A program was created. Click the Run button to run the dummy program. And there's no output. That's predictable because the code does nothing. Like any language, the C programming language has several parts: keywords, functions, operators, values and variables, and structure. The keywords are the language part of the C language. They accomplish very basic tasks.
The good news is that, unlike English, which has 10s of 1,000 of words, there are only 44 words in the C language. Don't freak out. In practice, you may only use about half of these keywords. The real workhorses of the C language are functions. What the keywords do is really basic. To do more in C, you rely upon a function. The functions are held in libraries. The linker's job is to combine the library with your program's object code, knitting the two together to make a program.
To use a function in a program, you must incorporate a header file, which defines the function. You'll see how that's done later in this movie. Operators are symbols used to manipulate data in the program. These include the traditional math operators as well as a host of other special symbols. Values and variables are similar. Values include characters and numeric values. The numeric values are divided between integers, or whole numbers, and floating-point values, which contain a decimal part or fraction, or which can be very, very large values or very, very small values.
A variable, on the other hand, is a container for a value. Its contents can change or vary, which is why they're called variables. The values that go into variables are the same types of values you use directly in a program. All these pieces of the language must be used in a specific manner or order. That's the C language structure. The C language uses preprossesor directives to help control program flow. The main function is the first function executed in all C programs.
It's required, as you saw earlier in the dummy example. Curly brackets are used to enclose a functions' contents. Statements are like sentences in the C language. The can include C language keywords, functions, math, logical comparisons, and so on. Finally, comments are notes to yourself or other programmers, reminders, general information, or other items that are part of the source code but not compiled. Now that you know a bit of the background, let me help you put it to use by completing the dummy program.
Return to the dummy source code in the IDE's editor. The main function is defined as an integer function. That means it returns an integer value to the operating system. Therefore, some editing is necessary. In your editor, type the C language keyword int before the word main. Ensure that a space separates both. Now I'm going to clean up the curly brackets, which I prefer to put each on a line by itself. Now, I'm going to add a statement to the main function. See how the editor automatically indents the line? That's the traditional way C code is formatted.

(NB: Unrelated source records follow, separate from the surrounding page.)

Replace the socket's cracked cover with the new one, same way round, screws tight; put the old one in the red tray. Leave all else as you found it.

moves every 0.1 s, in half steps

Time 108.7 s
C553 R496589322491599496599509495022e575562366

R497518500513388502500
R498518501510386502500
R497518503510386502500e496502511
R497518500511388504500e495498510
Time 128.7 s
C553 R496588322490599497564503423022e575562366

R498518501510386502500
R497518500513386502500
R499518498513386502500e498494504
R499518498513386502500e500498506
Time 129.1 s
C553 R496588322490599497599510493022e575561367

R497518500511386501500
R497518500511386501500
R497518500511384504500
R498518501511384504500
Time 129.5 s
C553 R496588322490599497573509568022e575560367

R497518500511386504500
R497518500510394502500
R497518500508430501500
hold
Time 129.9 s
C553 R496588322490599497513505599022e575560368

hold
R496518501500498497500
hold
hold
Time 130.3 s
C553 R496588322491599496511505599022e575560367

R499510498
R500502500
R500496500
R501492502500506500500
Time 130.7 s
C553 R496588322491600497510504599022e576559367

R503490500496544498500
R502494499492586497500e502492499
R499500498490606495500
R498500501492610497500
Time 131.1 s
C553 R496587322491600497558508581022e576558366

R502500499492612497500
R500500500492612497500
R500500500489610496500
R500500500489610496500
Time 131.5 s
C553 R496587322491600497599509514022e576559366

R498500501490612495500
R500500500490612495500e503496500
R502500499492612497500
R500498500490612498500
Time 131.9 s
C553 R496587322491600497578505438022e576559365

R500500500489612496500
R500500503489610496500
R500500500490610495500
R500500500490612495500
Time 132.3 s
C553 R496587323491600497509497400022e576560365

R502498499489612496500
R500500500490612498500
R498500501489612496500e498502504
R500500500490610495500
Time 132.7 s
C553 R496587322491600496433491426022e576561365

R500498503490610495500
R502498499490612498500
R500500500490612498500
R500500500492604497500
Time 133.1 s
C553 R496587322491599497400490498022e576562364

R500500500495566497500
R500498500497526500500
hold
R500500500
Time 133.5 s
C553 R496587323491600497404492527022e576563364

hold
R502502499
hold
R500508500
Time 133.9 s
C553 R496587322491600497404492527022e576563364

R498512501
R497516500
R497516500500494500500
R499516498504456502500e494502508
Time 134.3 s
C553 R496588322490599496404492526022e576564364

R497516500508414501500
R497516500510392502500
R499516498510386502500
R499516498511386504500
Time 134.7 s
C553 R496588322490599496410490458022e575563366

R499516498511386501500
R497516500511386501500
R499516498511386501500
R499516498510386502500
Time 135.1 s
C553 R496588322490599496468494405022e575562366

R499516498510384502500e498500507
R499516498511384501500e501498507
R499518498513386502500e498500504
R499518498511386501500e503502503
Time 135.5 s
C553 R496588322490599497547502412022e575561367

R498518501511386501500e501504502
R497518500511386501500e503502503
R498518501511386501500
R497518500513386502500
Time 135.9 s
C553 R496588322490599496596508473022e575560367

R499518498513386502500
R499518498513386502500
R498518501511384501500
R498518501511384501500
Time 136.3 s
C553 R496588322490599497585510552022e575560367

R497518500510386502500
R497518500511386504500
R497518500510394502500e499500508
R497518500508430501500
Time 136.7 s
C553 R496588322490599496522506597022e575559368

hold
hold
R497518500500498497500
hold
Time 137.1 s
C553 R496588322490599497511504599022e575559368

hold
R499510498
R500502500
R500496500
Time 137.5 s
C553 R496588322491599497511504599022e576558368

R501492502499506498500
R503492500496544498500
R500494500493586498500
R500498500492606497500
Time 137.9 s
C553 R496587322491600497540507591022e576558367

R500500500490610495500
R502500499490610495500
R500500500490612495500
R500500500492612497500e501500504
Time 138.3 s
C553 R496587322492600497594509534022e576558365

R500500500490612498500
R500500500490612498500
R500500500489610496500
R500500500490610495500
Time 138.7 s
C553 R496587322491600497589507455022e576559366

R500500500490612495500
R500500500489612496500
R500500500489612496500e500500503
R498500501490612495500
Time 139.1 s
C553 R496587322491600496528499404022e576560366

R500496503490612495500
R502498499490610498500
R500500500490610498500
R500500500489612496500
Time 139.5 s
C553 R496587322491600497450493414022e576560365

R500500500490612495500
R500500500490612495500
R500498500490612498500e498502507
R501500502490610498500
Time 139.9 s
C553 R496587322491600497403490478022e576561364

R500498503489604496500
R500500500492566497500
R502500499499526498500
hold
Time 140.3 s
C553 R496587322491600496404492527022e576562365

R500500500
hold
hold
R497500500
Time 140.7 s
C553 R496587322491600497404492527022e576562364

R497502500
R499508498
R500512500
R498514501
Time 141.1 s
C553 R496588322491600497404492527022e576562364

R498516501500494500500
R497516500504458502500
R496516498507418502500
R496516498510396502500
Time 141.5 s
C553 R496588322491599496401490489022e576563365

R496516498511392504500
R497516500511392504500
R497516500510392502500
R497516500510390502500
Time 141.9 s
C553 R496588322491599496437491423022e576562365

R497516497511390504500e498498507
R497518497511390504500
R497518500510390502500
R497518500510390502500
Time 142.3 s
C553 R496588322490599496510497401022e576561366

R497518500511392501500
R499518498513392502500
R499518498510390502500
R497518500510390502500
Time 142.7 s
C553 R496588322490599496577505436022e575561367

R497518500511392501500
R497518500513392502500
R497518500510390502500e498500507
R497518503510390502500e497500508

Type the word return and a number. I'll let you pick any number, although it must be an integer. I'll type three. You can type the number in parentheses, as I've done here, or you can just specify the value. If so, you need to put a space between return and the value. Type a semicolon to end the statement. Save. Build. As long as your code looks like mine, no errors or warning appear. Run. On the Mac or Linux, you may see no output other than the build log, and it says the program terminated with status zero.
On the PC, the terminal window shows you the return value. I'm going to fix the font to make it a little more readable. Here you see, the process returned three, which is the integer value I specified in the return statement. To add output to the dummy program, you need to use an output function. C language keywords don't output anything. They're just basic vocabulary, words like return and int. As an example of an output function, you can use puts, which sends text to the standard output device.
In this case, it's the terminal window. Program code in the C language is read top-down because the return statement ends the main function. I'll add the puts function at line three by inserting a new line into the editor. In the puts function's parentheses, you place a string of text, which consists of characters snuggled between double quotes. I'll type "I am no longer a dummy." Save the source code. Build.
Whoops -- I forgot the semicolon. That happens, so get used to it. Add the semicolon to the end of the puts function at line three. Save. Build. And you may see a warning. Even if you don't, you need to know that the puts function requires a definition before it can be used. Otherwise, the compiler becomes confused. The definition is held in the standard I/O header file. You must include that header file in your source code by using the include preprocessor directive.
Insert a line at the top of the source code. Type #, include, <, stdio.h, >, and add another line for readability. This preprocessor directive includes the definition for the puts function. Save. This time, click the Build and Run icon, which is two steps in one. No warnings, no errors, good.
And there's the output. If this is your first C program, then congratulations.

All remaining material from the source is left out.